XKCD explaining significance (click for original, larger version). p refers to the probability of observing that result if jelly beans have no effect on acne.

XKCD explaining significance (click for original, larger version).

In the pig paper there are 8 tests in Table 2, 18 (or 15 with some value) in Table 3, 8 in Table 4 and 17 in Table 5 for a total of 49 (or 46 with some testable values). In fact one would expect to find a couple of significant results (at 0.05 or 1 in 20) by chance even if there are absolutely no differences in reality.

Add to this that many of the tests are unnecessary, because they are performing the wrong type of analysis. For example, there are four separate analyses for stomach inflammation; however, the analysis ignores the type of variable one is testing as I point out in a previous post.

This is why, if I were Monsanto, I would use the paper as evidence supporting the idea that there is no difference between the two diets:

  1. the paper was ‘independent’ (although the authors have a clear anti-GM bias) and
  2. when running proper analyses (accounting for the type of variable and the number of tests that one is running) no difference is statistically significant.

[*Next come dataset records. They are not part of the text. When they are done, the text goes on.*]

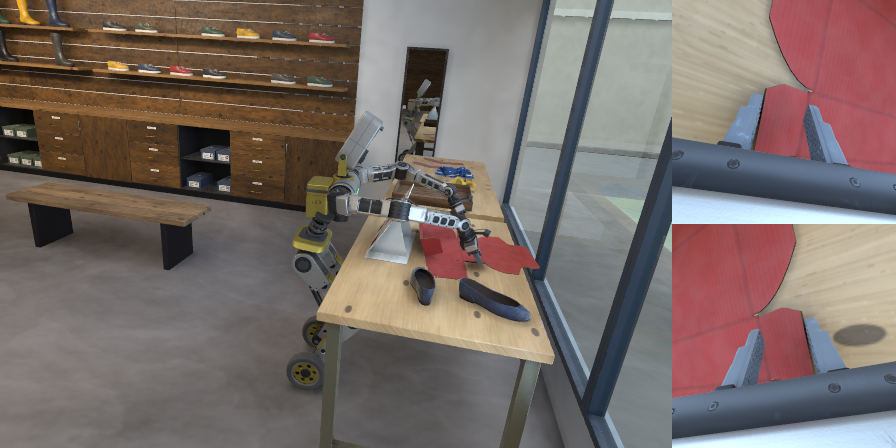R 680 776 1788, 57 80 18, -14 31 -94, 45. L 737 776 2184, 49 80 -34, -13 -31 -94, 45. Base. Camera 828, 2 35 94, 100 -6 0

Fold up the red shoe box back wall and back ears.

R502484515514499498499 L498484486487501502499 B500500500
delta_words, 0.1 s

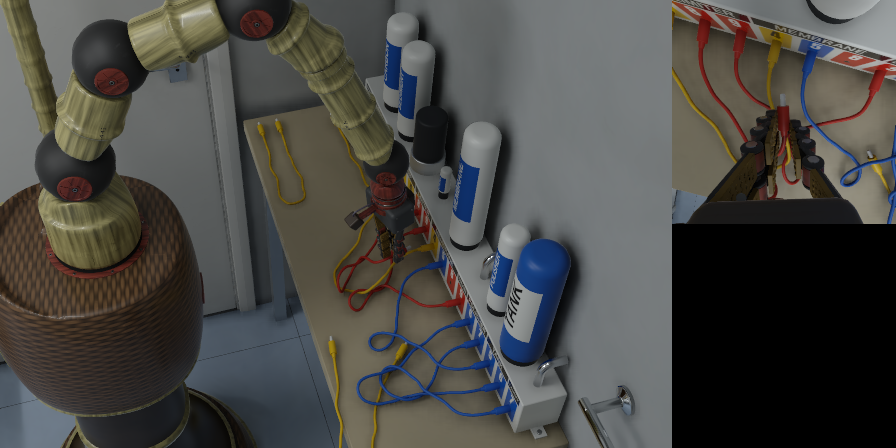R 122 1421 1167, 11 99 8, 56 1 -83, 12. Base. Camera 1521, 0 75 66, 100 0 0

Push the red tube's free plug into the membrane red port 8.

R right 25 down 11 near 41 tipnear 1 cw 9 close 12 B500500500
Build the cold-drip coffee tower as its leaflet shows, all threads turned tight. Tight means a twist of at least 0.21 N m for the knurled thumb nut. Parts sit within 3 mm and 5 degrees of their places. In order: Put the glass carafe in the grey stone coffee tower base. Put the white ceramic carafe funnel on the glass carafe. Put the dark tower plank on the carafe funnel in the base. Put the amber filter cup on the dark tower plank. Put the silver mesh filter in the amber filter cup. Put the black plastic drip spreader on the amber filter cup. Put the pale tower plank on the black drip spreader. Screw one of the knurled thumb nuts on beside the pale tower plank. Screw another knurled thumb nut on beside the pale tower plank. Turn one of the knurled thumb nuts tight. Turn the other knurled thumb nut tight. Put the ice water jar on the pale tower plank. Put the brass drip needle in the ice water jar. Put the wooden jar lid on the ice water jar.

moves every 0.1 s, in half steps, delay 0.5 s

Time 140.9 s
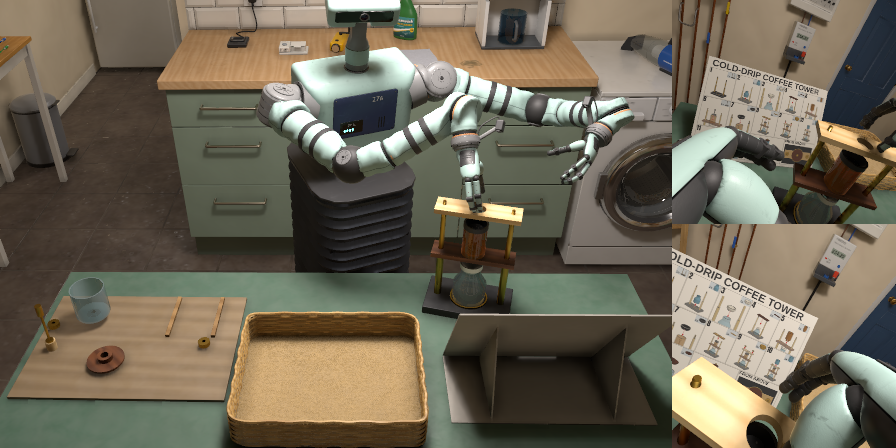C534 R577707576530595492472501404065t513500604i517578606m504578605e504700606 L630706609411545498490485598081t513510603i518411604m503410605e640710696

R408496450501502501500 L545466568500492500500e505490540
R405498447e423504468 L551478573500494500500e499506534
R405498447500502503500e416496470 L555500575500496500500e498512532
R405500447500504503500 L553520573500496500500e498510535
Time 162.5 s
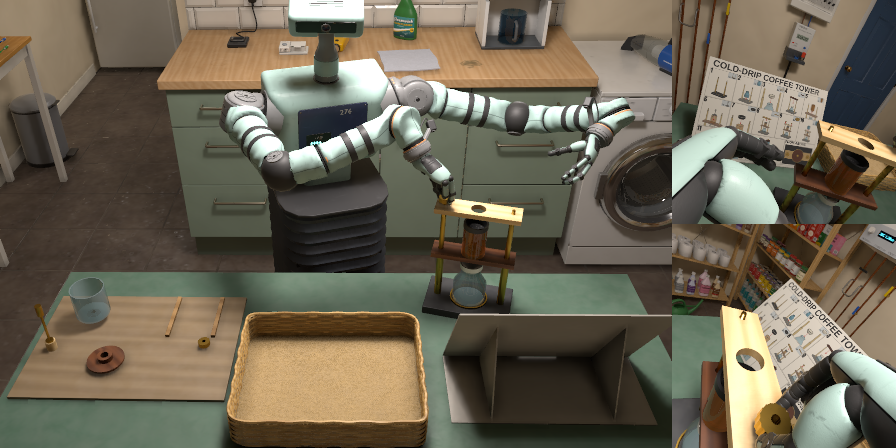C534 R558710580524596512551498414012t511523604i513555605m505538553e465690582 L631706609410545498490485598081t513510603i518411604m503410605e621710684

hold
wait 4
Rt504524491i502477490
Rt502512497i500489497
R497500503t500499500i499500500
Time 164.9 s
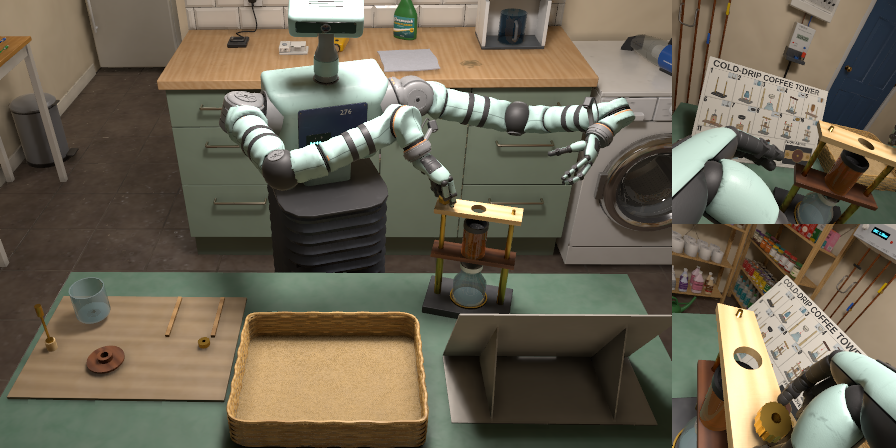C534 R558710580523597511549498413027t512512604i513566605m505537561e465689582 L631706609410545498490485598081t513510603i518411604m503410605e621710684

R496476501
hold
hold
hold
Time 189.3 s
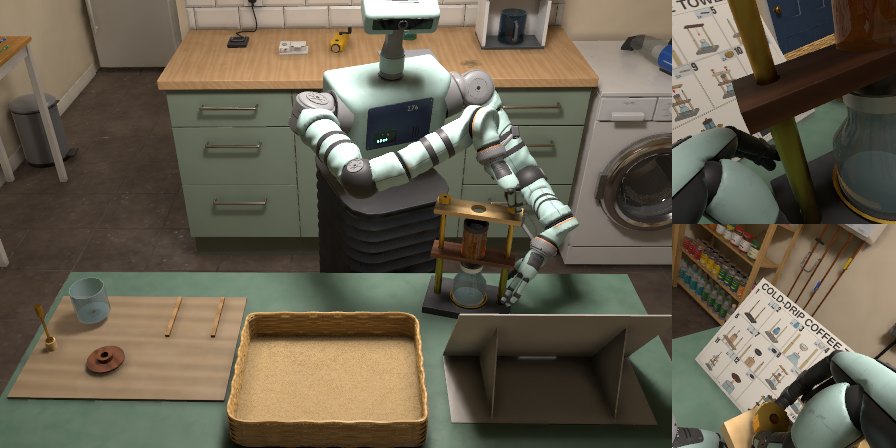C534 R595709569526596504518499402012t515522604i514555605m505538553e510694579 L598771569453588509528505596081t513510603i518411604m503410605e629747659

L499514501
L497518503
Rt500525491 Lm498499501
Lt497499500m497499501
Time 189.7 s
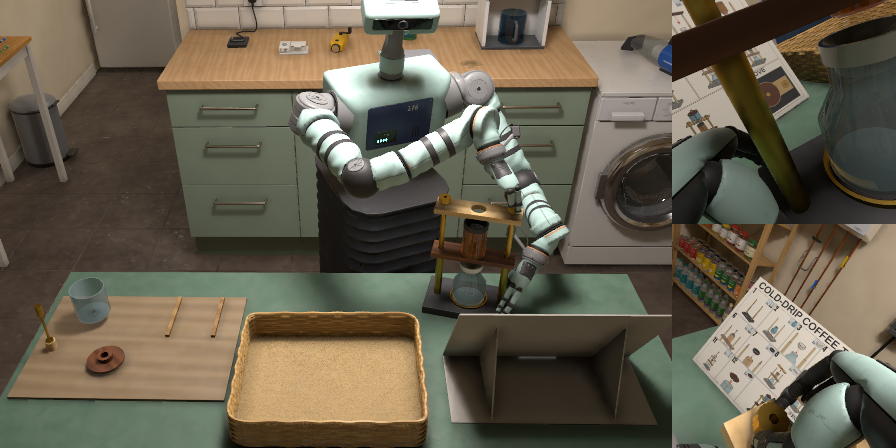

P.S. 2013-06-21. 15:38 NZST A footnote about data availability: it is becoming increasingly common to make both the data and code used to analyze the data available when publishing (part of Open Science). I would expect that a paper that is making bold claims that could have policy implications would provide those, which does not happens in this case. However, the publication does include part of the data in results Tables 3 & 4, in the counts of pigs under different classes of inflammation.